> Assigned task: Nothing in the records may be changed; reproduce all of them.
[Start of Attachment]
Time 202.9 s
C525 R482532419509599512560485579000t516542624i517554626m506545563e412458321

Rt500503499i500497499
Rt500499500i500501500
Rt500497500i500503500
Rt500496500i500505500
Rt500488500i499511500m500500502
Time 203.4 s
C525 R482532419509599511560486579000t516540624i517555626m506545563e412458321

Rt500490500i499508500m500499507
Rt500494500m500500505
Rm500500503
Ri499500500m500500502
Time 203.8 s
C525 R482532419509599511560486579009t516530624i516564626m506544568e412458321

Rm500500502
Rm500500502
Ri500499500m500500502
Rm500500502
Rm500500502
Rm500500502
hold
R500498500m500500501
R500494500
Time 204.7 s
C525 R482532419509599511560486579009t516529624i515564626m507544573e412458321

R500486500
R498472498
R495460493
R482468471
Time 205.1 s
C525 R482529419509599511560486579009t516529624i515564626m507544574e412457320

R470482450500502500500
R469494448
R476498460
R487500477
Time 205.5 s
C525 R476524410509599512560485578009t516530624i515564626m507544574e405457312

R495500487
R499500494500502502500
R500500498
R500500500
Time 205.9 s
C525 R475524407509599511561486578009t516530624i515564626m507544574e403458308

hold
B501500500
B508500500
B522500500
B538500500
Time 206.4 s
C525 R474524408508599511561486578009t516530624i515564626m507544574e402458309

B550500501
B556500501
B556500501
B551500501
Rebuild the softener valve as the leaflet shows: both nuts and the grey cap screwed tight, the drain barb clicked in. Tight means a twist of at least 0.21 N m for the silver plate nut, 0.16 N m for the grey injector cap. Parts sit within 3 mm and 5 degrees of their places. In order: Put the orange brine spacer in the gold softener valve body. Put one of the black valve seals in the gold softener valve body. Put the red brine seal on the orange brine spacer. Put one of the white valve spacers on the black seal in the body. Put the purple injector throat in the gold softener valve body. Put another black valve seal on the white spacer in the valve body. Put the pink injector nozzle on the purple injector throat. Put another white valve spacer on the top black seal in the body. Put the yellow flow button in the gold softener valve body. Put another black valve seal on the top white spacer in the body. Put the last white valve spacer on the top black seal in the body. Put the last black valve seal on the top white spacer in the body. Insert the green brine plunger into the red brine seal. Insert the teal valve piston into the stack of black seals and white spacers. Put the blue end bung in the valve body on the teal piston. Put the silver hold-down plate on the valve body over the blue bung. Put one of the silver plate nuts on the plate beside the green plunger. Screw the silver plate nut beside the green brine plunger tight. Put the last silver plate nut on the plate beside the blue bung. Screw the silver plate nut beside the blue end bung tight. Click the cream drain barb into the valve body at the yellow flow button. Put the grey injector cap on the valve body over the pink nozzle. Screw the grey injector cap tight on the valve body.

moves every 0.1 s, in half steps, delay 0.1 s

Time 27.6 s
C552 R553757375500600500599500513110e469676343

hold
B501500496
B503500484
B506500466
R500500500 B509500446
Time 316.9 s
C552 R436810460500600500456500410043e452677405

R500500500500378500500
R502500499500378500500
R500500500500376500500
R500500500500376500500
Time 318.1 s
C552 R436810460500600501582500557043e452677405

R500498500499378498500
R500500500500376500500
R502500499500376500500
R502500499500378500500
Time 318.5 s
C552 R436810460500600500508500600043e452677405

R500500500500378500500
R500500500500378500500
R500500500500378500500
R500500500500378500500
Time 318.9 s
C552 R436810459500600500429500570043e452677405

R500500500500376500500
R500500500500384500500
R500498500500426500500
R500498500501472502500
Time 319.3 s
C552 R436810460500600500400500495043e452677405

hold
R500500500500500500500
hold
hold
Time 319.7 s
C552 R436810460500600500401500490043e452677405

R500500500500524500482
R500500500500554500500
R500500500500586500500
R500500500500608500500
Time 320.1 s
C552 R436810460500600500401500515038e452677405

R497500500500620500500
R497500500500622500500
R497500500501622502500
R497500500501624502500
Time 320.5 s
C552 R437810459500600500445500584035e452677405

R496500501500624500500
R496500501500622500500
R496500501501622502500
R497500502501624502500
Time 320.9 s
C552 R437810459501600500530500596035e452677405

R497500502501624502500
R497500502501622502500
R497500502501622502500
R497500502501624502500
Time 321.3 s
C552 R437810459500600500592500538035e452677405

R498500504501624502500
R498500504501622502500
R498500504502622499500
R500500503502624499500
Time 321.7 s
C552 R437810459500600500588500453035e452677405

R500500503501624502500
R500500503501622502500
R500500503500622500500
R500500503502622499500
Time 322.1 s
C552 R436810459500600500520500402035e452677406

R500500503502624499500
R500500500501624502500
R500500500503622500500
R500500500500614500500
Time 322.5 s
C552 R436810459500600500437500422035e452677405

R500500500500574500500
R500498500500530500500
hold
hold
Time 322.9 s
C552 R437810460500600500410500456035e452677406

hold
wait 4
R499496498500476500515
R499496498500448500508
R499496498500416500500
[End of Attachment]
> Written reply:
Time 202.9 s
C525 R482532419509599512560485579000t516542624i517554626m506545563e412458321

Rt500503499i500497499
Rt500499500i500501500
Rt500497500i500503500
Rt500496500i500505500
Rt500488500i499511500m500500502
Time 203.4 s
C525 R482532419509599511560486579000t516540624i517555626m506545563e412458321

Rt500490500i499508500m500499507
Rt500494500m500500505
Rm500500503
Ri499500500m500500502
Time 203.8 s
C525 R482532419509599511560486579009t516530624i516564626m506544568e412458321

Rm500500502
Rm500500502
Ri500499500m500500502
Rm500500502
Rm500500502
Rm500500502
hold
R500498500m500500501
R500494500
Time 204.7 s
C525 R482532419509599511560486579009t516529624i515564626m507544573e412458321

R500486500
R498472498
R495460493
R482468471
Time 205.1 s
C525 R482529419509599511560486579009t516529624i515564626m507544574e412457320

R470482450500502500500
R469494448
R476498460
R487500477
Time 205.5 s
C525 R476524410509599512560485578009t516530624i515564626m507544574e405457312

R495500487
R499500494500502502500
R500500498
R500500500
Time 205.9 s
C525 R475524407509599511561486578009t516530624i515564626m507544574e403458308

hold
B501500500
B508500500
B522500500
B538500500
Time 206.4 s
C525 R474524408508599511561486578009t516530624i515564626m507544574e402458309

B550500501
B556500501
B556500501
B551500501
Rebuild the softener valve as the leaflet shows: both nuts and the grey cap screwed tight, the drain barb clicked in. Tight means a twist of at least 0.21 N m for the silver plate nut, 0.16 N m for the grey injector cap. Parts sit within 3 mm and 5 degrees of their places. In order: Put the orange brine spacer in the gold softener valve body. Put one of the black valve seals in the gold softener valve body. Put the red brine seal on the orange brine spacer. Put one of the white valve spacers on the black seal in the body. Put the purple injector throat in the gold softener valve body. Put another black valve seal on the white spacer in the valve body. Put the pink injector nozzle on the purple injector throat. Put another white valve spacer on the top black seal in the body. Put the yellow flow button in the gold softener valve body. Put another black valve seal on the top white spacer in the body. Put the last white valve spacer on the top black seal in the body. Put the last black valve seal on the top white spacer in the body. Insert the green brine plunger into the red brine seal. Insert the teal valve piston into the stack of black seals and white spacers. Put the blue end bung in the valve body on the teal piston. Put the silver hold-down plate on the valve body over the blue bung. Put one of the silver plate nuts on the plate beside the green plunger. Screw the silver plate nut beside the green brine plunger tight. Put the last silver plate nut on the plate beside the blue bung. Screw the silver plate nut beside the blue end bung tight. Click the cream drain barb into the valve body at the yellow flow button. Put the grey injector cap on the valve body over the pink nozzle. Screw the grey injector cap tight on the valve body.

moves every 0.1 s, in half steps, delay 0.1 s

Time 27.6 s
C552 R553757375500600500599500513110e469676343

hold
B501500496
B503500484
B506500466
R500500500 B509500446
Time 316.9 s
C552 R436810460500600500456500410043e452677405

R500500500500378500500
R502500499500378500500
R500500500500376500500
R500500500500376500500
Time 318.1 s
C552 R436810460500600501582500557043e452677405

R500498500499378498500
R500500500500376500500
R502500499500376500500
R502500499500378500500
Time 318.5 s
C552 R436810460500600500508500600043e452677405

R500500500500378500500
R500500500500378500500
R500500500500378500500
R500500500500378500500
Time 318.9 s
C552 R436810459500600500429500570043e452677405

R500500500500376500500
R500500500500384500500
R500498500500426500500
R500498500501472502500
Time 319.3 s
C552 R436810460500600500400500495043e452677405

hold
R500500500500500500500
hold
hold
Time 319.7 s
C552 R436810460500600500401500490043e452677405

R500500500500524500482
R500500500500554500500
R500500500500586500500
R500500500500608500500
Time 320.1 s
C552 R436810460500600500401500515038e452677405

R497500500500620500500
R497500500500622500500
R497500500501622502500
R497500500501624502500
Time 320.5 s
C552 R437810459500600500445500584035e452677405

R496500501500624500500
R496500501500622500500
R496500501501622502500
R497500502501624502500
Time 320.9 s
C552 R437810459501600500530500596035e452677405

R497500502501624502500
R497500502501622502500
R497500502501622502500
R497500502501624502500
Time 321.3 s
C552 R437810459500600500592500538035e452677405

R498500504501624502500
R498500504501622502500
R498500504502622499500
R500500503502624499500
Time 321.7 s
C552 R437810459500600500588500453035e452677405

R500500503501624502500
R500500503501622502500
R500500503500622500500
R500500503502622499500
Time 322.1 s
C552 R436810459500600500520500402035e452677406

R500500503502624499500
R500500500501624502500
R500500500503622500500
R500500500500614500500
Time 322.5 s
C552 R436810459500600500437500422035e452677405

R500500500500574500500
R500498500500530500500
hold
hold
Time 322.9 s
C552 R437810460500600500410500456035e452677406

hold
wait 4
R499496498500476500515
R499496498500448500508
R499496498500416500500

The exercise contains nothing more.